6. The client application synchronizes the incremented counter value with the server before sending the unique, one-time URL. A system for secure access to information as described in claim 1.
7. The client application adds information that identifies itself to the unique, one-time URL sent to the server. A system for secure access to information as described in claim 1.
8. The server refuses to transmit financial information to the client application based on the identification information attached to the unique, one-time URL by the client application. A system for secure access to information as described in claim 7.
9. The client application adds location information to the unique, one-time URL sent to the server. A system for secure access to information as described in claim 1.
10. The communication device is located in a fixed position, and the client application adds information about its location to the unique, one-time URL sent to the server. A system for secure access to information as described in claim 1.
11. The client application is located in a commercial area, and the client application adds information related to the commercial area to the unique, one-time URL sent to the server. A system for secure access to information as described in claim 1.
12. Upon receiving the unique, one-time URL, the server provides location-specific data to the client application based on the information attached to the unique, one-time URL. A system for secure access to information according to claim 11.
13. The client application displays the financial information received from the server in a browser or one of the second applications. A system for secure access to information as described in claim 1.
14. The contactless communication interface is configured to support at least one of short-range wireless communication and body area networking. A system for secure access to information as described in claim 1.
15. Moving a smart card within the communication range of a communication device, wherein the smart card is Contactless communication interface, Microprocessor, and Memory that stores applets, counters, and unique customer identifiers Including moving and The value stored in the counter is incremented, and the value is synchronized with the counter included in the communication device. By encrypting and hashing the incremented counter value and the unique customer identifier, a unique, one-time URL (Uniform Resource Locator) is generated.
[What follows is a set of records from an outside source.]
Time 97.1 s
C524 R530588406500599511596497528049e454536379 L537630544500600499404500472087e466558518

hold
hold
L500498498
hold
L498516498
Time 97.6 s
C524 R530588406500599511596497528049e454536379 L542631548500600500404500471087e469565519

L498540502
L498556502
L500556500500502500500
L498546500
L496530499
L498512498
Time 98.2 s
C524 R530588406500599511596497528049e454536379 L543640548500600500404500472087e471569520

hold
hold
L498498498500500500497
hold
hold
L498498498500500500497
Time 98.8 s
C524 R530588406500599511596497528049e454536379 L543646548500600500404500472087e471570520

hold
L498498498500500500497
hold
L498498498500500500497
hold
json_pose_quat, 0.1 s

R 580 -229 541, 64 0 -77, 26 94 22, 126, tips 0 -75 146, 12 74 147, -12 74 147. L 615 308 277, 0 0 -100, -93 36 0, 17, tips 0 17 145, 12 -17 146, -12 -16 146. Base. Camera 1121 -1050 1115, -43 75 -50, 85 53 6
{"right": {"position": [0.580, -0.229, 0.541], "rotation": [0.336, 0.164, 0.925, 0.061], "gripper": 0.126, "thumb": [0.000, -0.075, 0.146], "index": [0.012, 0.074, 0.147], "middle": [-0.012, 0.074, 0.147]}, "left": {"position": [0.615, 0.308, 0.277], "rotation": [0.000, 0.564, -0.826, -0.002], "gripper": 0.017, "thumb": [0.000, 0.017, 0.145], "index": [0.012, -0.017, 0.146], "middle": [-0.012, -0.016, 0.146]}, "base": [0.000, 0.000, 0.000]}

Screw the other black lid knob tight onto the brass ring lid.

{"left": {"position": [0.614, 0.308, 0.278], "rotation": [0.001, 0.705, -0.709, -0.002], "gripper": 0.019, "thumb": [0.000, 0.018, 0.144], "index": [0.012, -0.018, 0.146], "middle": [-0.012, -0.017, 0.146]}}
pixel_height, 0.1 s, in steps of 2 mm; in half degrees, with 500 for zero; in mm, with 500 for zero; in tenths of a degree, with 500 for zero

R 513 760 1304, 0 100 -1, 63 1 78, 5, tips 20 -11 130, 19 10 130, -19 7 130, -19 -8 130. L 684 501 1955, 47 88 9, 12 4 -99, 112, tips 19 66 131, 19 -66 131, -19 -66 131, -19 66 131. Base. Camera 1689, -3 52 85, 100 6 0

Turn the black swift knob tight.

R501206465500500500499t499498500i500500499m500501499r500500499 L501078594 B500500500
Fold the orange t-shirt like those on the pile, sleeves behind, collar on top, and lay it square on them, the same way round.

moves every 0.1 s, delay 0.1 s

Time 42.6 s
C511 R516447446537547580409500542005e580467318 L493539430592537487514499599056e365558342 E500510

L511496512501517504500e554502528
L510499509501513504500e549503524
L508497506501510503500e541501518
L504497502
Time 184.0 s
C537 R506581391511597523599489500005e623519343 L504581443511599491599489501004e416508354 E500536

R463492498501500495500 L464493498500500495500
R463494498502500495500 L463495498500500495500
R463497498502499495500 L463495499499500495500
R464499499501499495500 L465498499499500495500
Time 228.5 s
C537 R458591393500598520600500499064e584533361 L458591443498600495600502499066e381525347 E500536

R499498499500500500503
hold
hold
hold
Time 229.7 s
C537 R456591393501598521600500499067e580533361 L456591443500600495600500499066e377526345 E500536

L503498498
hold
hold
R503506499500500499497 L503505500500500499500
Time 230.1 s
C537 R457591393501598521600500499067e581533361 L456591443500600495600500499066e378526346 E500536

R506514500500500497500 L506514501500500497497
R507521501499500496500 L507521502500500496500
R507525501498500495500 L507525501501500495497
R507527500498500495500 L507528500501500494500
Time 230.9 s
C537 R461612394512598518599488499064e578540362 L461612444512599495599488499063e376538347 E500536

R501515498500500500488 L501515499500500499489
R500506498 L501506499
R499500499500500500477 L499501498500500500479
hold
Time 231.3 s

Sending the client application a unique, one-time URL containing instructions to be executed on the communication device via the contactless communication interface, Adding location information related to the communication device to the unique URL, Sending the aforementioned unique, one-time URL to a server containing financial information, The server regenerates the encrypted hash using the expected counter value and the unique customer identifier, The encryption hash regenerated by the server is compared with the unique, one-time URL sent to the server. If the regenerated cryptographic hash matches the unique, one-time URL, the server transmits financial information to the client application. A method of accessing information that encompasses it.
16. The communication device is located in a commercial location, and the added information is related to the commercial location. A method for accessing information as described in claim 15.
17. Further encompassing receiving location-specific data from the server in response to the aforementioned added location information, A method for accessing information according to claim 15.
18. This further includes entering at least one of the following before receiving financial information from the server: a password, a fingerprint scan, or a facial scan. A method for accessing information according to claim 15.
19. Further encompasses adding information identifying the communication device to the unique one-time URL before sending the unique one-time URL to the server, A method for accessing information as described in claim 15.
20. The server inspects the information identifying the communication device added to the unique, one-time URL and requests additional authentication information. A method for accessing information according to claim 19.